For the customer, safety and security were always implicit expectations. It was taken for granted that the organisers would provide security for fans at the event in the same way that the train or bus companies would deliver them safely to the door of the venue.

For venues, customer security and safety have always been a primary concern, particularly large capacity ones such as arenas or stadiums, which deal with thousands of visitors every week. Risk assessment and actions were traditionally more centred on internal factors such as crowd management, alcohol fuelled incidents, structural safety, fire etc. However, the devastating terrorist attacks at live event venues in Paris, California and Manchester starkly highlighted the need for venues to make changes to existing safety systems and protocols.

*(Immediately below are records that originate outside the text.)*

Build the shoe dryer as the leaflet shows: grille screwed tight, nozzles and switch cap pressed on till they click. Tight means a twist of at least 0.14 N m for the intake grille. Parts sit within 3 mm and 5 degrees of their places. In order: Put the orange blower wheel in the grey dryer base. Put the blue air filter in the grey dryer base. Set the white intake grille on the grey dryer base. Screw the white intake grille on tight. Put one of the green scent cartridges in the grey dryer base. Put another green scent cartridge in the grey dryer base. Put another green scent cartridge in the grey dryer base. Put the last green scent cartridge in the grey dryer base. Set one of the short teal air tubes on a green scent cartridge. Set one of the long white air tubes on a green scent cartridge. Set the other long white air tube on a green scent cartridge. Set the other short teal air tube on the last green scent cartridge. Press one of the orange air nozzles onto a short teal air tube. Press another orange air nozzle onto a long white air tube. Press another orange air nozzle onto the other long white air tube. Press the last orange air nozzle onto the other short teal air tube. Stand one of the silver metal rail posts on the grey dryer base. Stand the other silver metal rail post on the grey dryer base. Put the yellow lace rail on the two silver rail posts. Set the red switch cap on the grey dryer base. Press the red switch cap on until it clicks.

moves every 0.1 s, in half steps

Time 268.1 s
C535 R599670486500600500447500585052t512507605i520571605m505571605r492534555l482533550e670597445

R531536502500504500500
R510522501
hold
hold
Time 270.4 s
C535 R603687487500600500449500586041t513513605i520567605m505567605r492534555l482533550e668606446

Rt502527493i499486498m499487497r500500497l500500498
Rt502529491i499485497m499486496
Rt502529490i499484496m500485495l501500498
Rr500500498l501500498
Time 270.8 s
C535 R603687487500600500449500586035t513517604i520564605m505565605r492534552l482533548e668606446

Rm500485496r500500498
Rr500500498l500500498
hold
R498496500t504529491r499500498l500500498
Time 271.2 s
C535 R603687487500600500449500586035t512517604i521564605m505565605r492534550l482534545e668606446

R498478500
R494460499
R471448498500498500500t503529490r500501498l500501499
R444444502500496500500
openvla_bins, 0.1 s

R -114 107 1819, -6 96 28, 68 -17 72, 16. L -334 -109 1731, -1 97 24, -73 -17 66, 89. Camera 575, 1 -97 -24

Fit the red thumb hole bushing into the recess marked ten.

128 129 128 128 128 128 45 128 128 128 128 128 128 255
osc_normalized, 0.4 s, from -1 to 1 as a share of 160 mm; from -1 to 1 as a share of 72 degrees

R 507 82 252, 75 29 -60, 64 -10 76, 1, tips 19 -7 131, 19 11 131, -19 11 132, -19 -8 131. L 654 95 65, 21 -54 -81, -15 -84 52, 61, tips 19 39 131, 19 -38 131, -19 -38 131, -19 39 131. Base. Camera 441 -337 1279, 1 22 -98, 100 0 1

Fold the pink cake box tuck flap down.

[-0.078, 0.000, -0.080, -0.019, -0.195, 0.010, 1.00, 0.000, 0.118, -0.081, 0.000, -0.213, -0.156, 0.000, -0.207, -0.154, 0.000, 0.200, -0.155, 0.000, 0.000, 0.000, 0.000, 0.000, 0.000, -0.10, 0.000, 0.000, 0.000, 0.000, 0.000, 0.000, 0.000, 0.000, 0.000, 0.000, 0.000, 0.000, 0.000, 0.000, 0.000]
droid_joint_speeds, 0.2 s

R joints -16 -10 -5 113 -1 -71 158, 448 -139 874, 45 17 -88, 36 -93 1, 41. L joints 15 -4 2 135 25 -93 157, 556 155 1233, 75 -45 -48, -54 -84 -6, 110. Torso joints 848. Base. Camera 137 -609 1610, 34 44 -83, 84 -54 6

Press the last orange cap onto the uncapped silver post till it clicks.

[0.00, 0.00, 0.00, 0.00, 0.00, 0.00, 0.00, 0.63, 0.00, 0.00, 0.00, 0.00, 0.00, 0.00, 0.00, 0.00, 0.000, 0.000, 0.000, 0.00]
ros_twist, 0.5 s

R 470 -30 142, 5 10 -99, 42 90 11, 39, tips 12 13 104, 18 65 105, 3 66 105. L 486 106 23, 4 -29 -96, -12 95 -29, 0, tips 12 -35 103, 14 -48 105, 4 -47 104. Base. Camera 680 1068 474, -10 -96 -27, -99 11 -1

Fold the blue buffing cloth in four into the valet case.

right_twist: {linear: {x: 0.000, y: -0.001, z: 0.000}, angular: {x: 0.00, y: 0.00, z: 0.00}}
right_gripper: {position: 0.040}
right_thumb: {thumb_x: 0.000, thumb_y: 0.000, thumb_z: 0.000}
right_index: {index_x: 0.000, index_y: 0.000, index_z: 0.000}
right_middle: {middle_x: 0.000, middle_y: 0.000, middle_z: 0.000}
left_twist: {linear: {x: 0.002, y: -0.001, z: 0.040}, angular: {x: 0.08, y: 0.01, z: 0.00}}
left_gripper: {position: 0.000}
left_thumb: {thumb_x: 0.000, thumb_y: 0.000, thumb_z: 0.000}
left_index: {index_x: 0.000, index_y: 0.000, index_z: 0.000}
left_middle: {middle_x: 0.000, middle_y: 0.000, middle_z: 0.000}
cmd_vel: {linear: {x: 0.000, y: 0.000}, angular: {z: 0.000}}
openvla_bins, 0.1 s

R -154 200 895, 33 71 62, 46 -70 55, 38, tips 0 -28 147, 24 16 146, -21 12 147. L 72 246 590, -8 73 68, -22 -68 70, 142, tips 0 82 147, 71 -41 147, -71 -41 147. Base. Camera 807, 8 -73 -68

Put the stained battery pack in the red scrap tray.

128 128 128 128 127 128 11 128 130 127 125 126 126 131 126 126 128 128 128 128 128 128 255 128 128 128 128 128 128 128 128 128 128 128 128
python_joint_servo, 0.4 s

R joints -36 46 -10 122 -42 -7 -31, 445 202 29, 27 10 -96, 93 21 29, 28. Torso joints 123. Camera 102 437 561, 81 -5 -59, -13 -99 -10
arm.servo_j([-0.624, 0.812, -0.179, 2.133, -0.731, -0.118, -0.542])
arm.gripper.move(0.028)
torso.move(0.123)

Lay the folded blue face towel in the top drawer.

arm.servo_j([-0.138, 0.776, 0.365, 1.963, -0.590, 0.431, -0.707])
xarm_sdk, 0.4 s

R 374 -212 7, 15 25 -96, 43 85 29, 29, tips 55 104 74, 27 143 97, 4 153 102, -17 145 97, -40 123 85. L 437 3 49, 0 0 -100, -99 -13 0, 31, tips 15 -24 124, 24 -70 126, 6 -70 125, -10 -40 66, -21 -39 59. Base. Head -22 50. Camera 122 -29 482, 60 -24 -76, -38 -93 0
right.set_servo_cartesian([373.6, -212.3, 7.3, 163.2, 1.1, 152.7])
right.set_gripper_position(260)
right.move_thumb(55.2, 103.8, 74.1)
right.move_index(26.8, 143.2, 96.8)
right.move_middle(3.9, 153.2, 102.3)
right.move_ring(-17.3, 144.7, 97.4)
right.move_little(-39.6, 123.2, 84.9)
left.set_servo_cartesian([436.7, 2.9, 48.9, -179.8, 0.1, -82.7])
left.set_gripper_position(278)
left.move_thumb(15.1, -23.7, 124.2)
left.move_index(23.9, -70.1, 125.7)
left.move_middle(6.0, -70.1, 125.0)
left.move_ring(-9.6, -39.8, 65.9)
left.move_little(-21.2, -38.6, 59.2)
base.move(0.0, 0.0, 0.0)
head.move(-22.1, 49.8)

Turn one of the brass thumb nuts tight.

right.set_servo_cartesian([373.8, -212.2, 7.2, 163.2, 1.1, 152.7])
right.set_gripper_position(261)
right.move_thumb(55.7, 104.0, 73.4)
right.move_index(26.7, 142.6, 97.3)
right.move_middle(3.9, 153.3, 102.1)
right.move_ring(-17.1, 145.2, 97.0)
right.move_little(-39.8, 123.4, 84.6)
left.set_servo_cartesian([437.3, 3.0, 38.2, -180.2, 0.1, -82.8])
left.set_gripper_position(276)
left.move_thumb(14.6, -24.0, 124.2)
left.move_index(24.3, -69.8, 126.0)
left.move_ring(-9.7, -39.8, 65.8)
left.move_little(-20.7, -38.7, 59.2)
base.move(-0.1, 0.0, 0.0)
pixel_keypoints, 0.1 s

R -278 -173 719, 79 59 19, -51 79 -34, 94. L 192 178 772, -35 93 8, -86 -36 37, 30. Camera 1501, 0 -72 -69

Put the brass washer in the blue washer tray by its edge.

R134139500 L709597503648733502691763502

The following year a consortium of European live event specialists, with financial support from the European Union’s Erasmus+ Education Formation programme, created the SAFE project in order to develop the skills of adults in charge of safety in the live events industry. The programme is focused on creating a European wide certification and training programme to provide a consistent and high standard safety training across the industry. The programme is also creating a set of toolboxes that include best practices, economic impact studies, new technologies and organisational innovations such as cyber security, monitoring techniques and new systems of crowd control.

Programmes like this one certainly help make the live experience safer and venue operators, faced with a whole new set of circumstances, will undoubtedly rise to the challenge to ensure that music and sports fans continue to experience the joy of live events. As new protocols and technologies are standardised and put into practice the time has never been better for venues to collate and embrace customer input.